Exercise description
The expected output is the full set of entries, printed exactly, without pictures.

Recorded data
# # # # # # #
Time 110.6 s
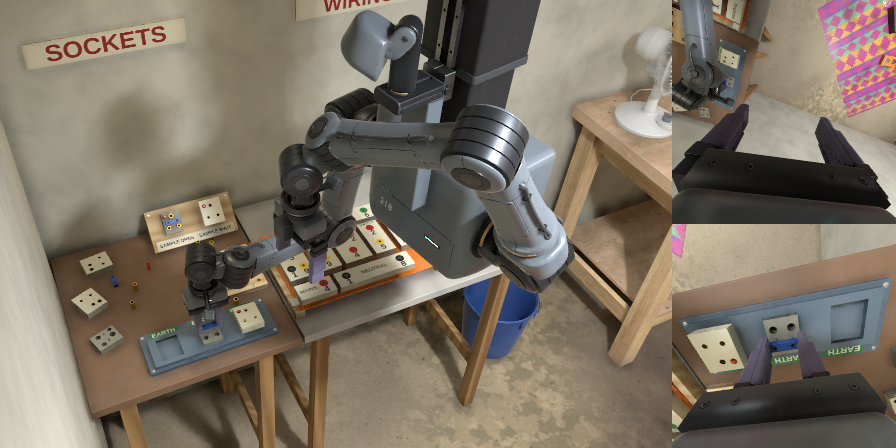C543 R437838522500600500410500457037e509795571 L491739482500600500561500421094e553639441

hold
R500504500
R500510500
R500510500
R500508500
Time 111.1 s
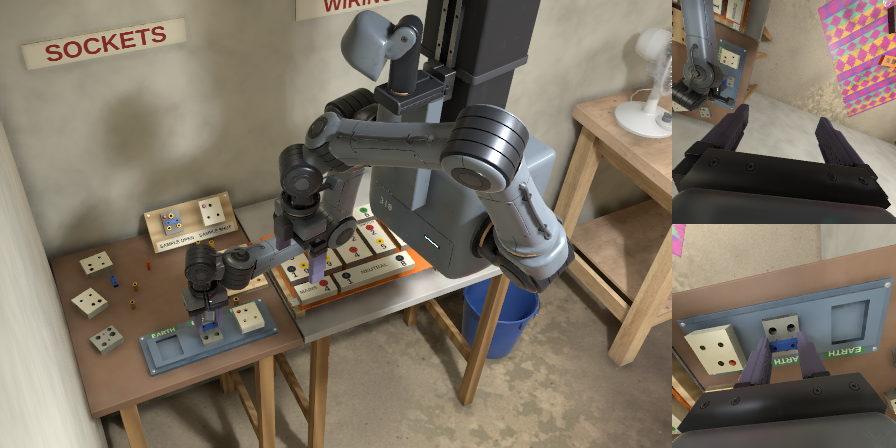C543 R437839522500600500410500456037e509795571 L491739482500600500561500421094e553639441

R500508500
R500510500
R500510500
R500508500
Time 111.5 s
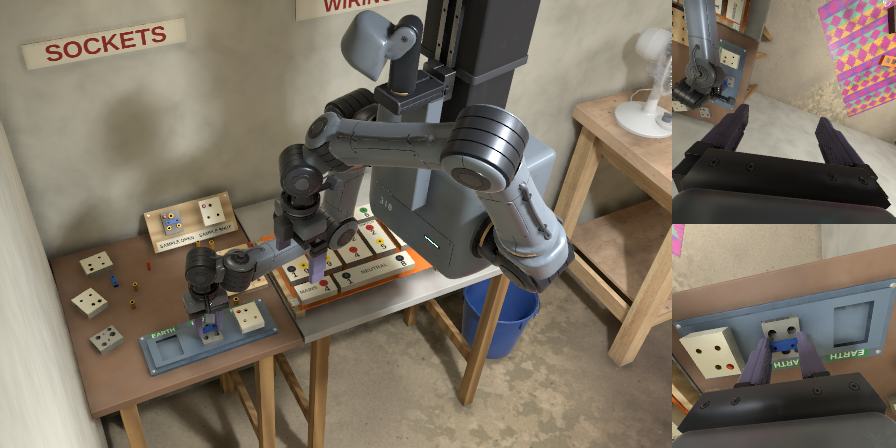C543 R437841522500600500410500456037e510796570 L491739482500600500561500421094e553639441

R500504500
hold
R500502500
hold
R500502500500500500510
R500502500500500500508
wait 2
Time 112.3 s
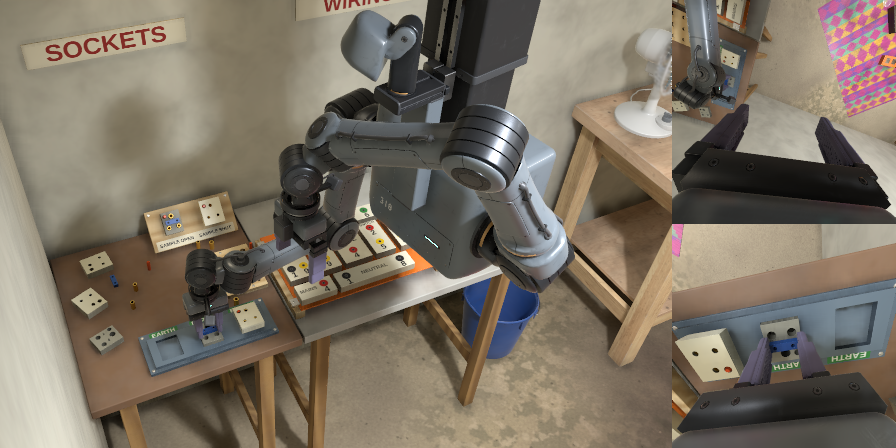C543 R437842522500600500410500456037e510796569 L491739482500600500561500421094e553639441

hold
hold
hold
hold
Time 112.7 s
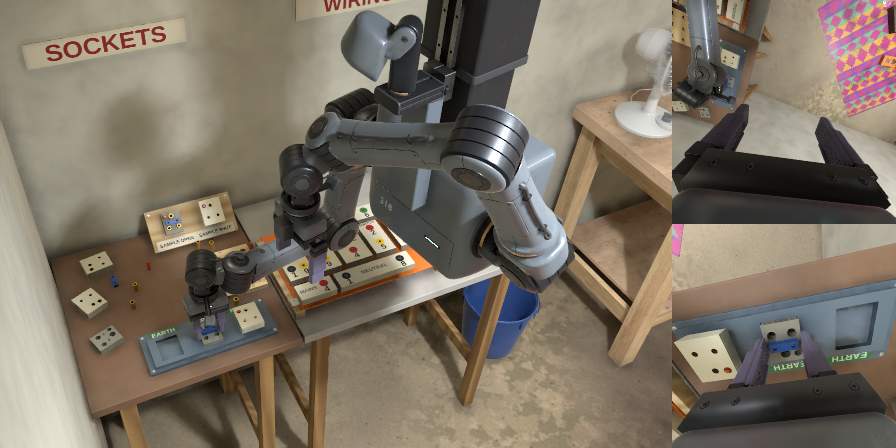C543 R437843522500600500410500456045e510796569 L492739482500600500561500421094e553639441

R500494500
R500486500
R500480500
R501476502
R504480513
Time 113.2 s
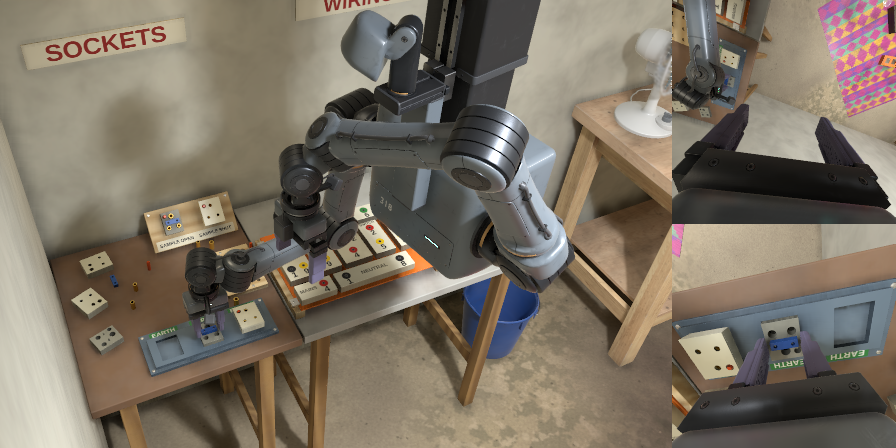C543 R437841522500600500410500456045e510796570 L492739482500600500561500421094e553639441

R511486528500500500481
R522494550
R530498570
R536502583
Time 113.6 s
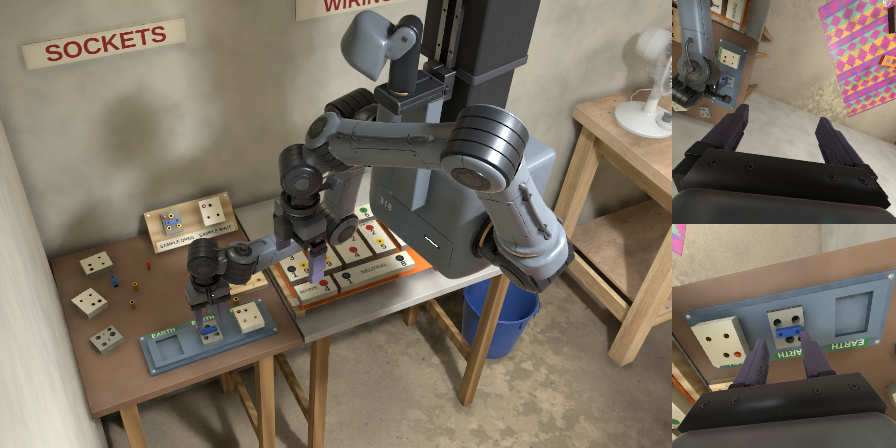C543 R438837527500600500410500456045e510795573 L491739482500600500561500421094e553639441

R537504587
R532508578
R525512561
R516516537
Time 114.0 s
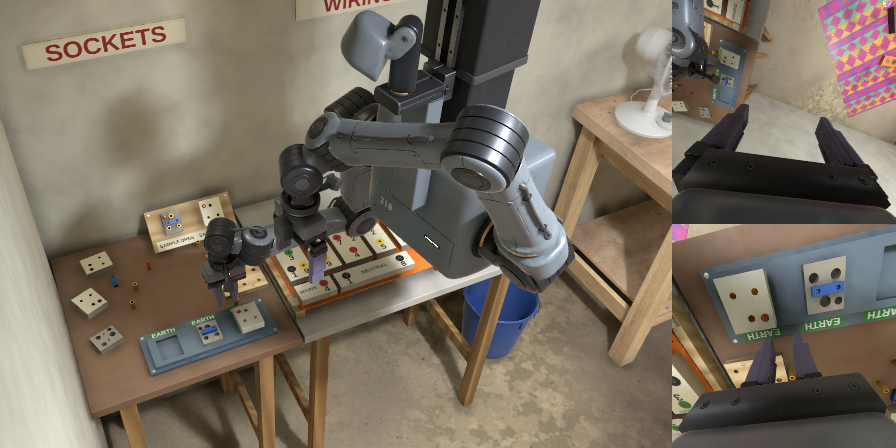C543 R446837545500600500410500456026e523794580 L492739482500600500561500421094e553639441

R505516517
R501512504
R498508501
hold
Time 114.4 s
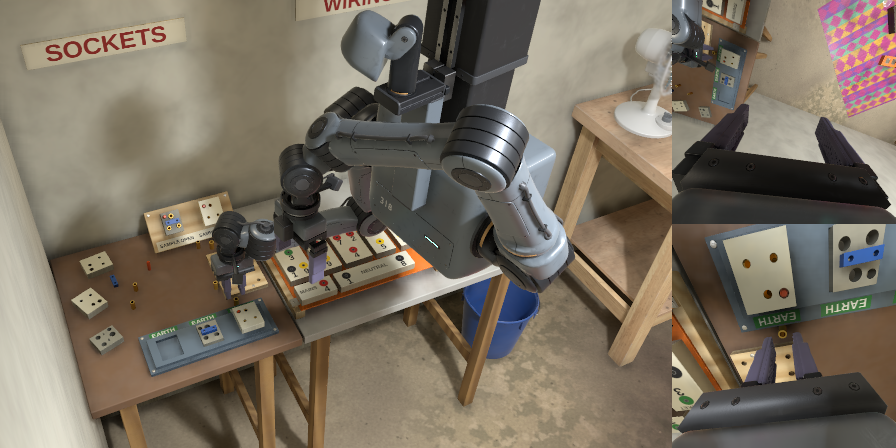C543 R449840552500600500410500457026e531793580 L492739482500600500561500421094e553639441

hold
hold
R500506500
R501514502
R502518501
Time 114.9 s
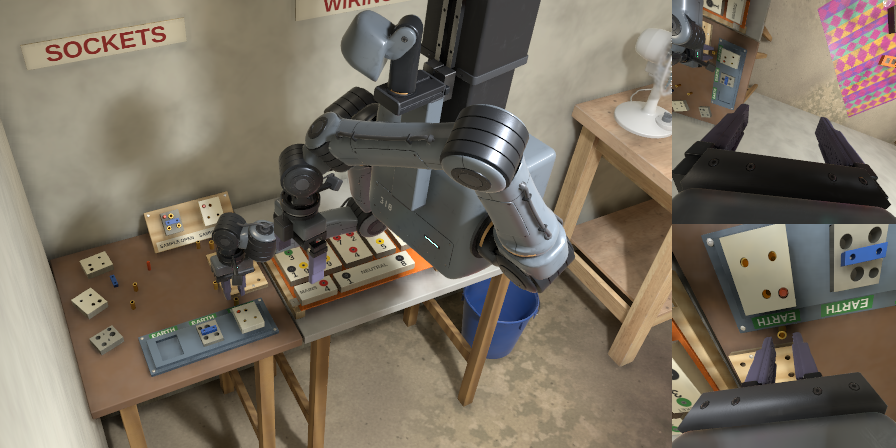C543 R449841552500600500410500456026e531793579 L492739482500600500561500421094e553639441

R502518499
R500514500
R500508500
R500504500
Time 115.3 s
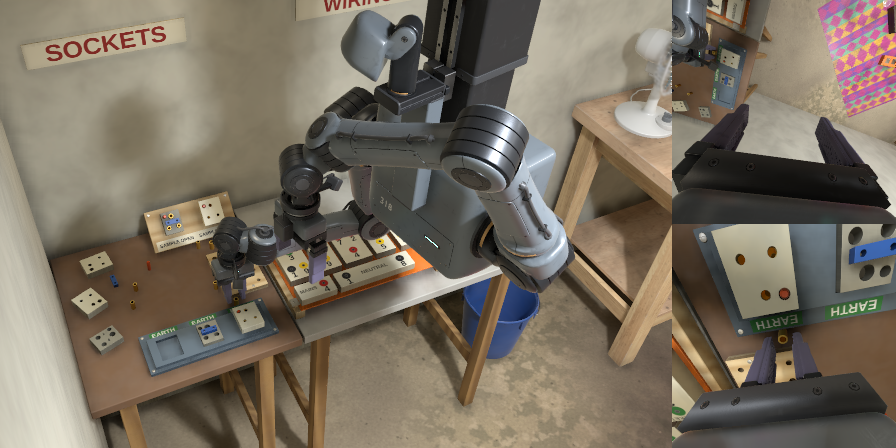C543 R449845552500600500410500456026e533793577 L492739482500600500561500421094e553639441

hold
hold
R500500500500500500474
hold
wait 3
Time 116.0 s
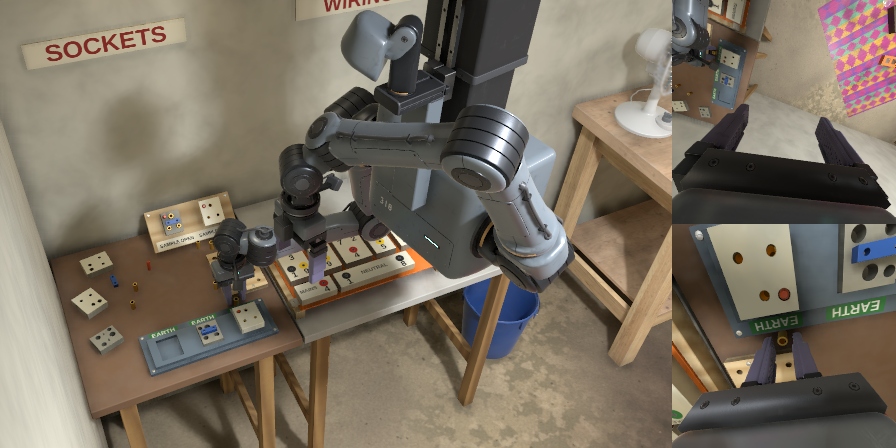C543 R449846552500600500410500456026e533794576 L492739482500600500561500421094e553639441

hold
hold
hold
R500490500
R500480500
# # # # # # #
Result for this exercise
Time 110.6 s
C543 R437838522500600500410500457037e509795571 L491739482500600500561500421094e553639441

hold
R500504500
R500510500
R500510500
R500508500
Time 111.1 s
C543 R437839522500600500410500456037e509795571 L491739482500600500561500421094e553639441

R500508500
R500510500
R500510500
R500508500
Time 111.5 s
C543 R437841522500600500410500456037e510796570 L491739482500600500561500421094e553639441

R500504500
hold
R500502500
hold
R500502500500500500510
R500502500500500500508
wait 2
Time 112.3 s
C543 R437842522500600500410500456037e510796569 L491739482500600500561500421094e553639441

hold
hold
hold
hold
Time 112.7 s
C543 R437843522500600500410500456045e510796569 L492739482500600500561500421094e553639441

R500494500
R500486500
R500480500
R501476502
R504480513
Time 113.2 s
C543 R437841522500600500410500456045e510796570 L492739482500600500561500421094e553639441

R511486528500500500481
R522494550
R530498570
R536502583
Time 113.6 s
C543 R438837527500600500410500456045e510795573 L491739482500600500561500421094e553639441

R537504587
R532508578
R525512561
R516516537
Time 114.0 s
C543 R446837545500600500410500456026e523794580 L492739482500600500561500421094e553639441

R505516517
R501512504
R498508501
hold
Time 114.4 s
C543 R449840552500600500410500457026e531793580 L492739482500600500561500421094e553639441

hold
hold
R500506500
R501514502
R502518501
Time 114.9 s
C543 R449841552500600500410500456026e531793579 L492739482500600500561500421094e553639441

R502518499
R500514500
R500508500
R500504500
Time 115.3 s
C543 R449845552500600500410500456026e533793577 L492739482500600500561500421094e553639441

hold
hold
R500500500500500500474
hold
wait 3
Time 116.0 s
C543 R449846552500600500410500456026e533794576 L492739482500600500561500421094e553639441

hold
hold
hold
R500490500
R500480500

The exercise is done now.